CREATE DATABASE / DROP DATABASE / USE / SHOW DATABASES

These statements are mostly pass-through at the analyzer layer:

  • CREATE DATABASE and DROP DATABASE carry names but no column bindings
  • USE is validated against the database catalog at execution/wire time
  • SHOW DATABASES produces a computed rowset and needs no name resolution

Error Types

ErrorSQLSTATEWhen it occurs
TableNotFound42P01FROM, JOIN, or REFERENCES points to unknown table
ColumnNotFound42703Column name not in any in-scope table
AmbiguousColumn42702Unqualified column matches in multiple tables
DuplicateTable42P07CREATE TABLE for an existing table
TypeMismatch42804Expression type incompatible with column type

Snapshot Isolation in the Analyzer

The analyzer calls CatalogReader::list_tables and CatalogReader::list_columns with the caller’s TransactionSnapshot. This means the analyzer sees the schema as it appeared at the start of the current transaction, not the latest committed schema.

This ensures that:

  • A concurrent DDL (CREATE TABLE) that commits after the current transaction began is invisible to the current transaction’s analyzer.
  • Schema changes within the same transaction are visible to subsequent statements in that same transaction.

Post-Analysis AST

After analysis, every Expr::Column in the AST has its col_idx set to the correct position in the combined row.
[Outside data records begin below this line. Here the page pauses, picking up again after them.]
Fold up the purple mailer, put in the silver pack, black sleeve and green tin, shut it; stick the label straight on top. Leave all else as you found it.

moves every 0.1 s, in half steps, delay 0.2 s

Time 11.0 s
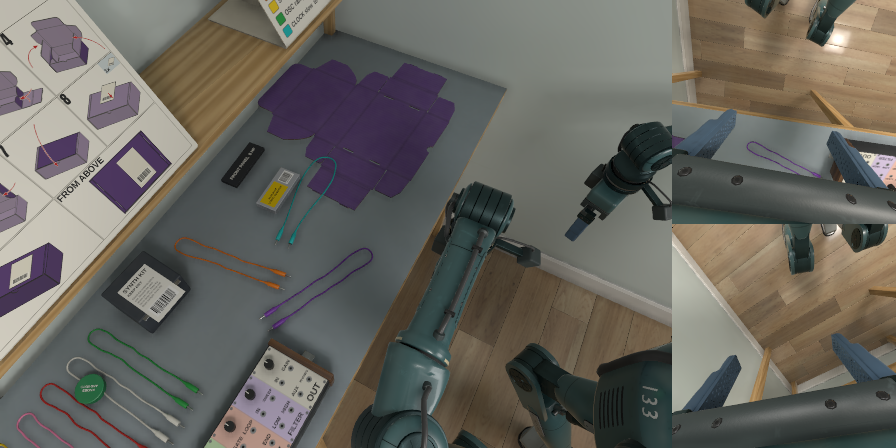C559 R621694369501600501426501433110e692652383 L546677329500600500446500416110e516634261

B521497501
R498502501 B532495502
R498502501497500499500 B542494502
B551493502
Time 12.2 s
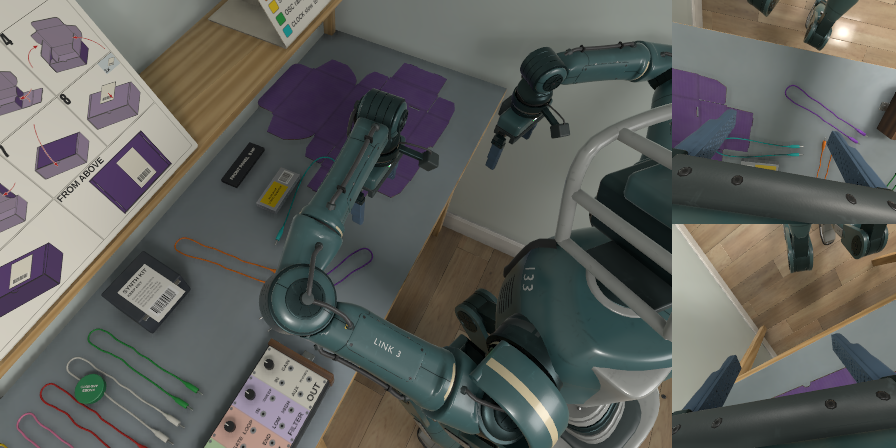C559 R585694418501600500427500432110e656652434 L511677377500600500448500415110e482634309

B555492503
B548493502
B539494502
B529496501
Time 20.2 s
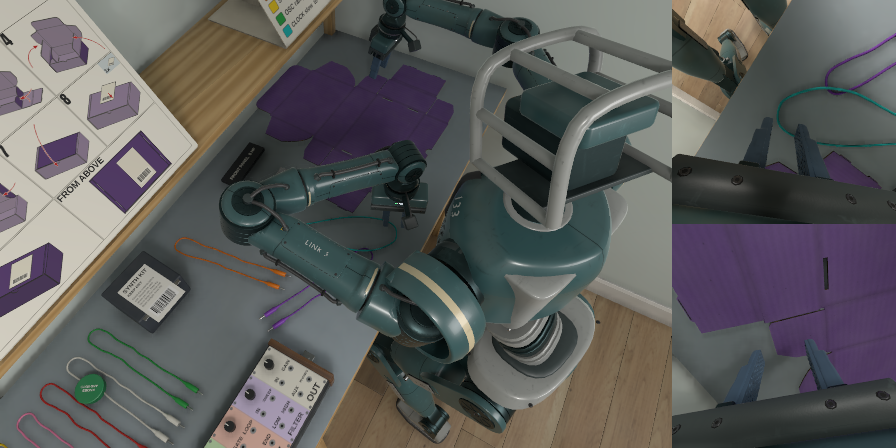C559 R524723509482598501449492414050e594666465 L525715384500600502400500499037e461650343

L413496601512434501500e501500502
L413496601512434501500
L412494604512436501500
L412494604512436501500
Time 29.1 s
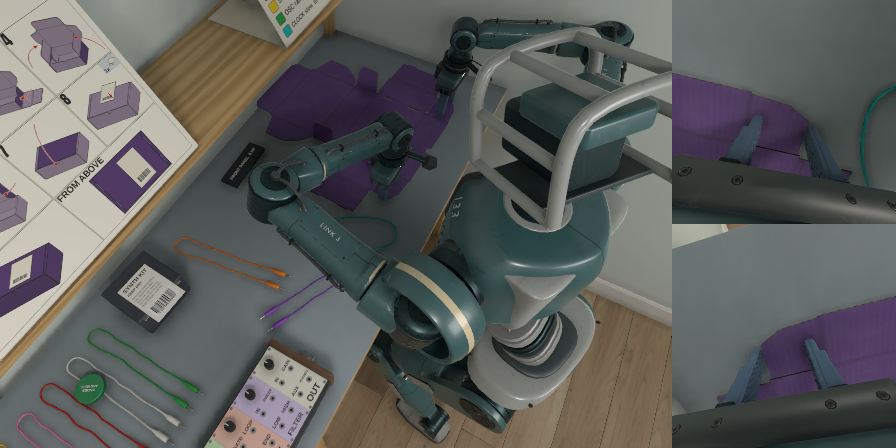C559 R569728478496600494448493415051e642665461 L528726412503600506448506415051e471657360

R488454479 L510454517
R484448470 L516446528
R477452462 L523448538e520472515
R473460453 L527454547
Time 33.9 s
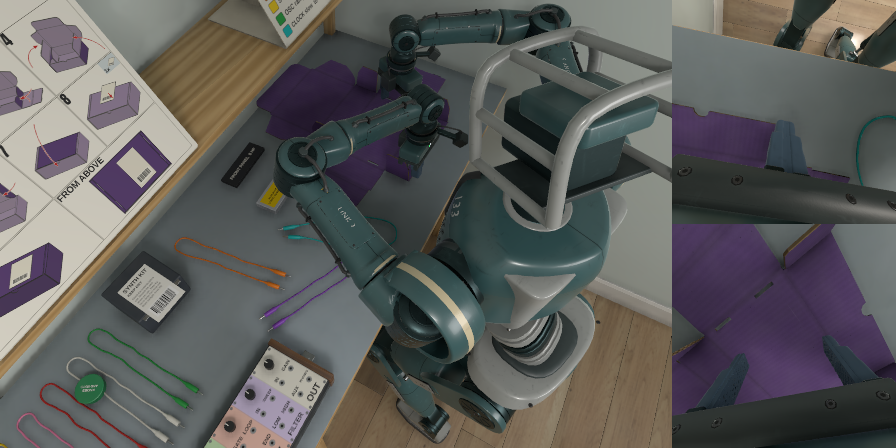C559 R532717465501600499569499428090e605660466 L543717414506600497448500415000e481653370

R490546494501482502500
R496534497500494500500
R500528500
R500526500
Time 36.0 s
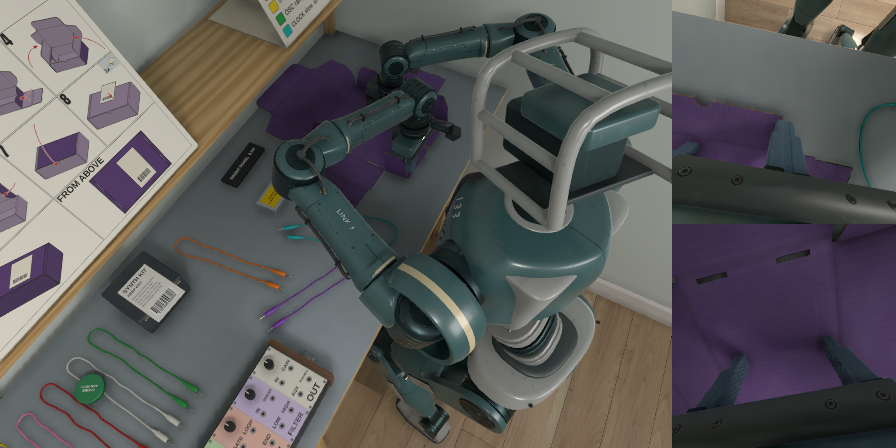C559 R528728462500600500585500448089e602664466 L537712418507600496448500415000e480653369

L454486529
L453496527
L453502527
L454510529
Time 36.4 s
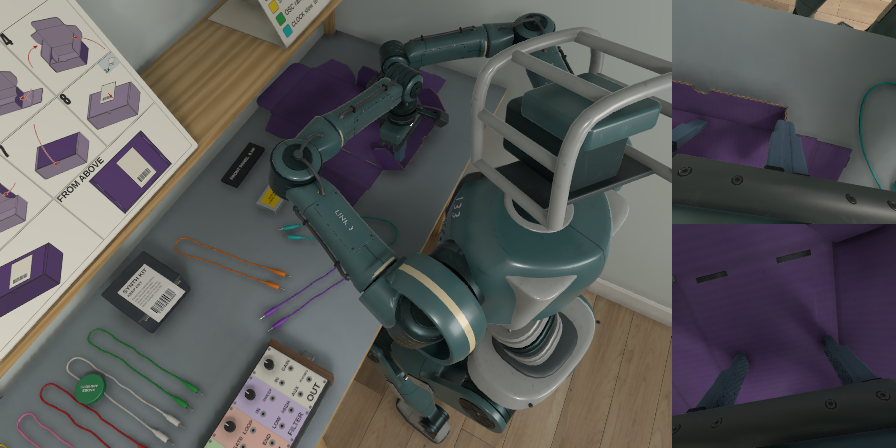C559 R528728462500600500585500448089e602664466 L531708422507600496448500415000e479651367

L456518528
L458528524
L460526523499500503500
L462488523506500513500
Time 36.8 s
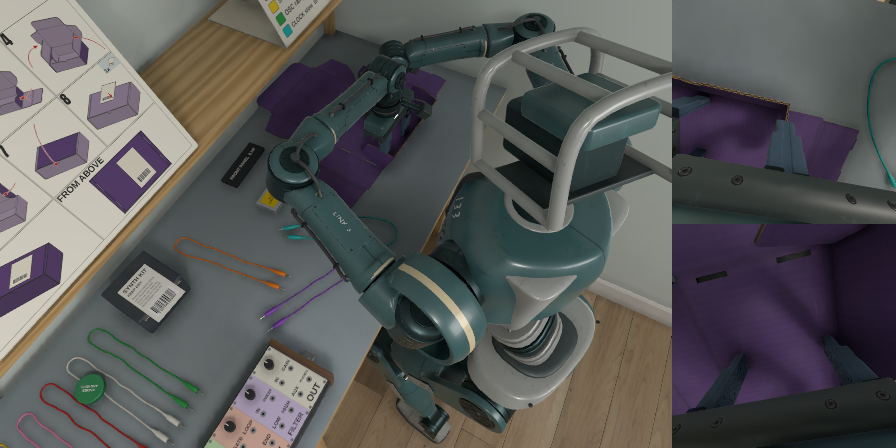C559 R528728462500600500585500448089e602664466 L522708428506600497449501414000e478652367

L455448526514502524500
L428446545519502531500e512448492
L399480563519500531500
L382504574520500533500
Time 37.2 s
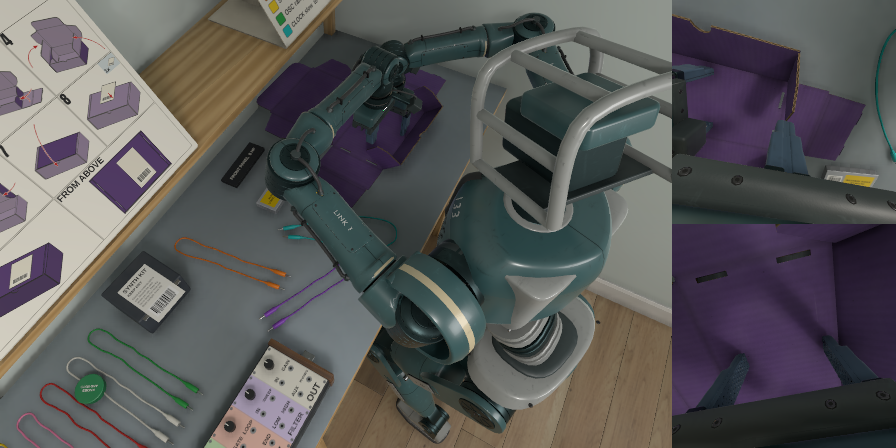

The executor uses col_idx to index directly into the row array — no name lookup occurs at execution time.

#![allow(unused)]
fn main() {
// Before analysis (from parser):
Expr::Column { name: "total".to_string(), table: Some("o".to_string()), col_idx: 0 }

// After analysis (from analyzer):
Expr::Column { name: "total".to_string(), table: Some("o".to_string()), col_idx: 6 }
// col_idx = orders.col_offset (4) + position of "total" in orders (2)
}

This separation of concerns means the executor is a pure interpreter over the analyzed AST — it never touches the catalog and never performs name resolution. All validation errors are caught before any I/O begins.